In the live performance at 3 Kings in Denver back in September, she showed these new creative directions very well. It was exciting to see her play with industrial musician Rabbit Junk. His songs are very intellectual like her old band, and he plays guitar for most of his show. So she got to sing and play keyboard on some of his songs. She also got along very well with the brilliantly talented Kanga, who is a huge new force to have in industrial music and an incredibly exciting live performer who kept jumping into the audience and completely wrapped up the venue in the raw intensity of her performance.

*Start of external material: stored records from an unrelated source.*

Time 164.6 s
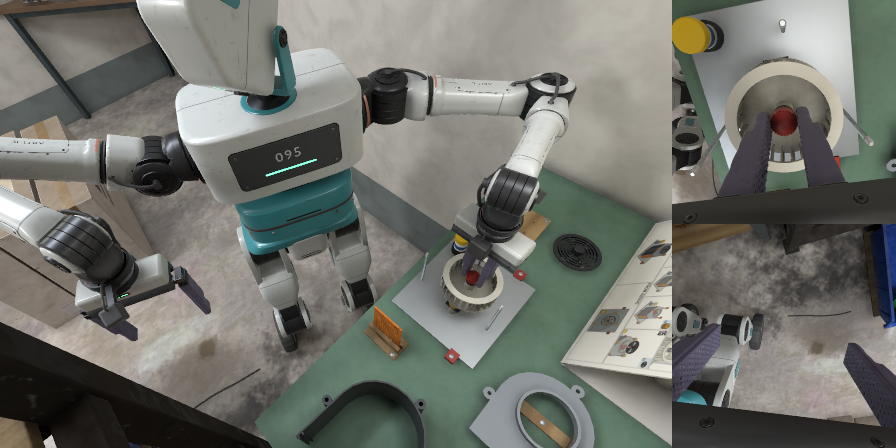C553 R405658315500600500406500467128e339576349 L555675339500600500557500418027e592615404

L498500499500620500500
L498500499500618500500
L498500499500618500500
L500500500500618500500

I was impressed to talk to hardcore Kanga fans, including our excellent local DJ talent, Jason Kilgore, but the friendship with Kanga and Amelia Arsenic was especially fun to see, because they are such enormous creative talents. This is even more interesting based on how strong the use of keyboard is in their songs. Both of them are taking industrial in a very synthpop influenced direction which I also see happening with the exciting new band Night Club. This was one of the most exciting tours I’ve seen, because it brought some serious underground industrial music together with a strong fabric of mutual support between the bands. Cyanotic from Chicago made for an aggressive headliner that was just right after the other bands, and the whole tour was a wonderful way to represent a true and uncompromising industrial cult. Amelia Arsenic was a standout and has shown that her sounds are an important part of the future of industrial music.